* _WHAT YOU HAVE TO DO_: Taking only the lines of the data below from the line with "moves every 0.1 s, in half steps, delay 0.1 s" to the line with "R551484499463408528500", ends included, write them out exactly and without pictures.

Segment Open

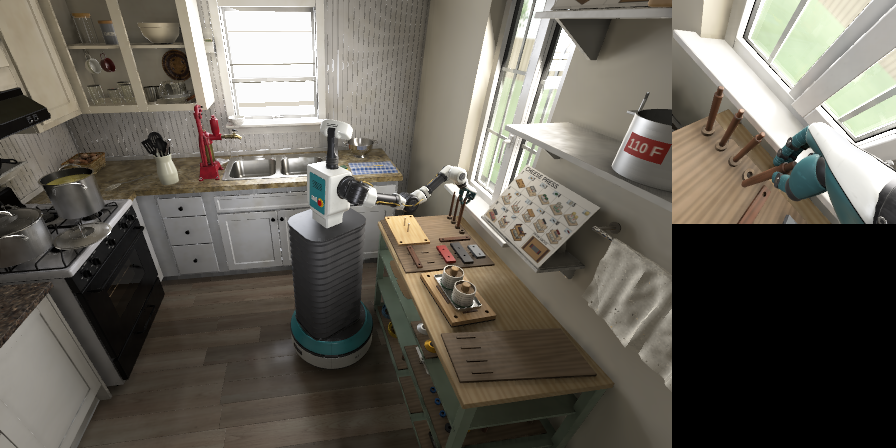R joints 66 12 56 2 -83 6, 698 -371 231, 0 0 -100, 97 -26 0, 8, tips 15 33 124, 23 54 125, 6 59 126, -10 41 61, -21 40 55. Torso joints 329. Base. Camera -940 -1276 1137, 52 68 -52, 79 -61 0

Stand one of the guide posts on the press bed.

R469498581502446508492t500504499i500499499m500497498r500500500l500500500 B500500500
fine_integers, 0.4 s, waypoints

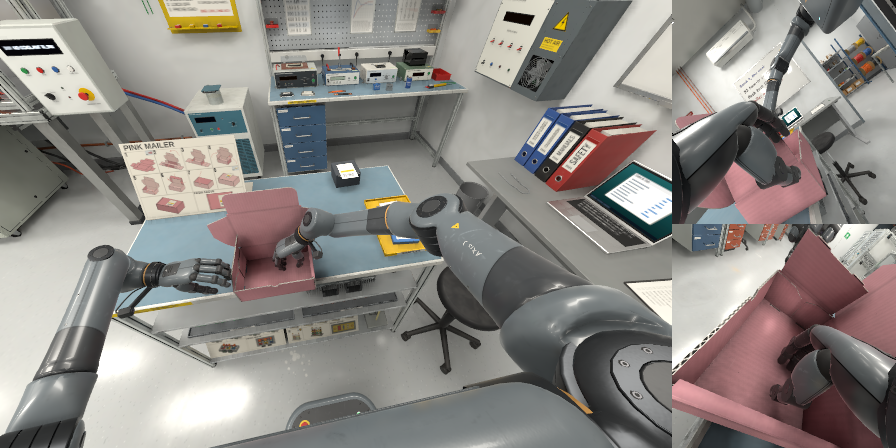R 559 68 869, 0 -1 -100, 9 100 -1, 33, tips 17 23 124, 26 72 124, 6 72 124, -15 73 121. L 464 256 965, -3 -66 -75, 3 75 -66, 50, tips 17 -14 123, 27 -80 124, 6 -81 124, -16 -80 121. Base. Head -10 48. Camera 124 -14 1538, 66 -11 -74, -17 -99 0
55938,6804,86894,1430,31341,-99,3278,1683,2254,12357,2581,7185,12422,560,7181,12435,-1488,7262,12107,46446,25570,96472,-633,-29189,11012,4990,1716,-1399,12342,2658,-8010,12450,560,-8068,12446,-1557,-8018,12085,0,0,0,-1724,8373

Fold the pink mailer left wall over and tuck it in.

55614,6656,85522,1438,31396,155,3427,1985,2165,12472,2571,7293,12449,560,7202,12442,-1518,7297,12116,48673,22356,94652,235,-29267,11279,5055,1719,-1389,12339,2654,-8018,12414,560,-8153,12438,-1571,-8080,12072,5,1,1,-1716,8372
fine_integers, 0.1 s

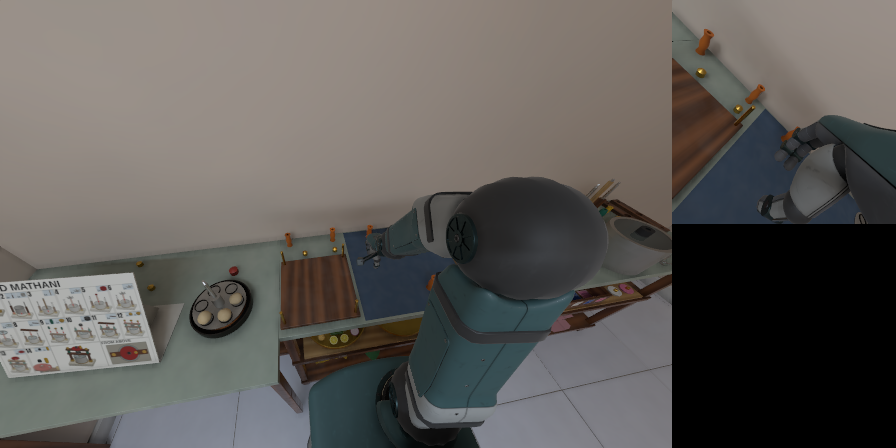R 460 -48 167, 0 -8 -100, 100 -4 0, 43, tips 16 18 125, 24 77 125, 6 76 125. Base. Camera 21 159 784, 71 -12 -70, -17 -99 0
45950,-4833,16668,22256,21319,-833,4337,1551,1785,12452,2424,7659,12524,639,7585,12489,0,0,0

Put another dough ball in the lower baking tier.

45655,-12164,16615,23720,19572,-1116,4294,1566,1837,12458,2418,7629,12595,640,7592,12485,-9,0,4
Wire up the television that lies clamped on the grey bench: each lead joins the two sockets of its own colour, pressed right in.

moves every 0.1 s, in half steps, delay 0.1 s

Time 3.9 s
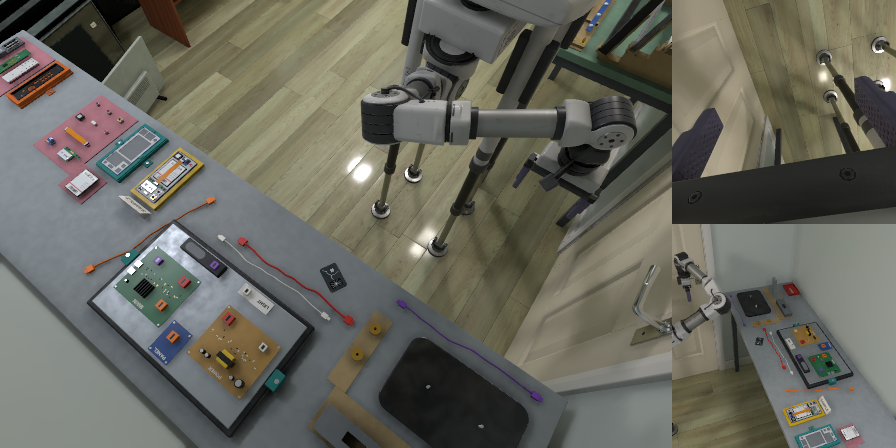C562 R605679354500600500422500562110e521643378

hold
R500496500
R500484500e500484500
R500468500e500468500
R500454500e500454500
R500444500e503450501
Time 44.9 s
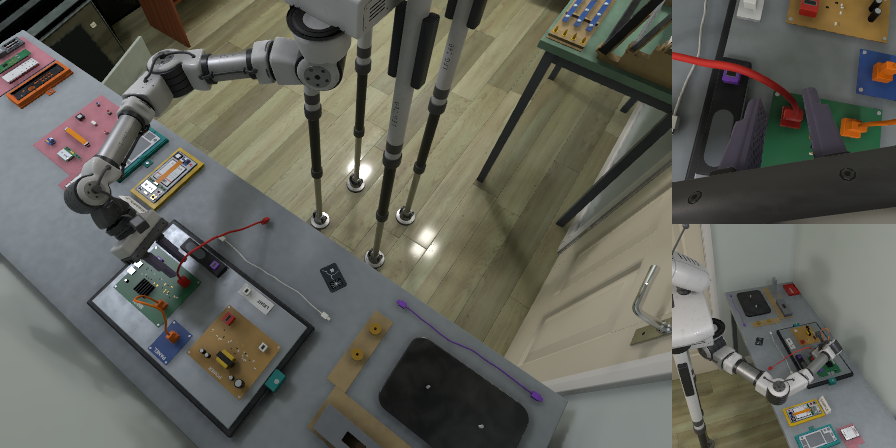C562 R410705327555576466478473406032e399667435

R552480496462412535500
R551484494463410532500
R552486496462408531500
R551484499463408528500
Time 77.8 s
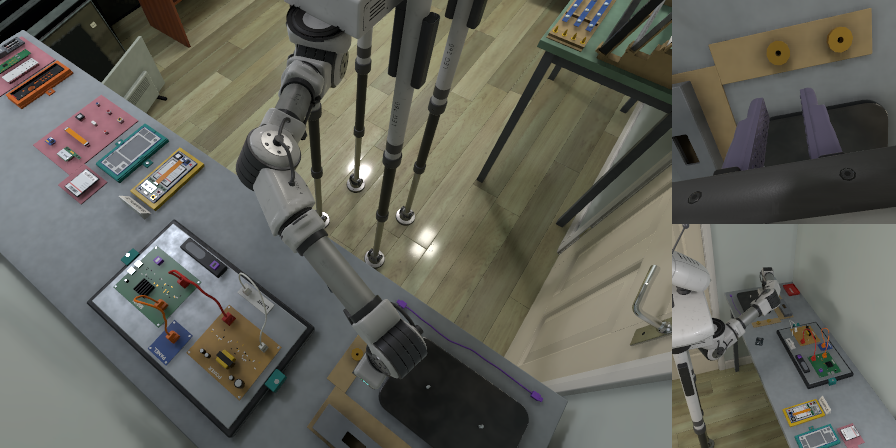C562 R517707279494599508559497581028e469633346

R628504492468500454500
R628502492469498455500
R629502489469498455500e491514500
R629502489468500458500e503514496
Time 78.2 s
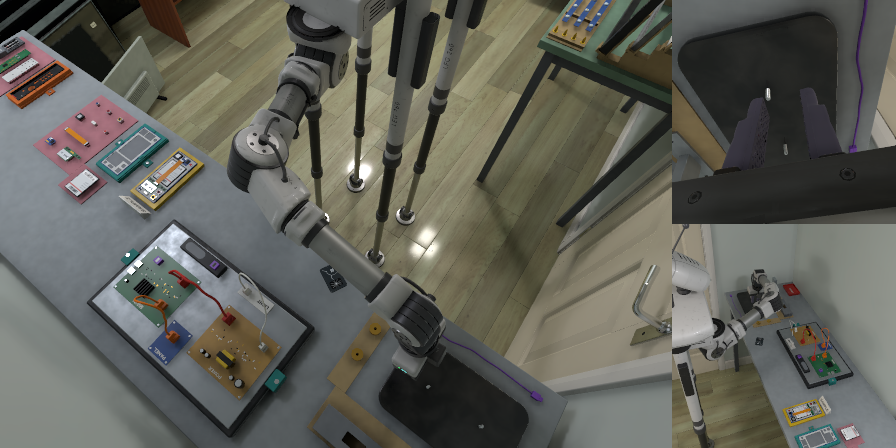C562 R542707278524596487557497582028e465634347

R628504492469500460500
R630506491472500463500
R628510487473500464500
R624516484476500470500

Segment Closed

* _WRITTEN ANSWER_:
moves every 0.1 s, in half steps, delay 0.1 s

Time 3.9 s
C562 R605679354500600500422500562110e521643378

hold
R500496500
R500484500e500484500
R500468500e500468500
R500454500e500454500
R500444500e503450501
Time 44.9 s
C562 R410705327555576466478473406032e399667435

R552480496462412535500
R551484494463410532500
R552486496462408531500
R551484499463408528500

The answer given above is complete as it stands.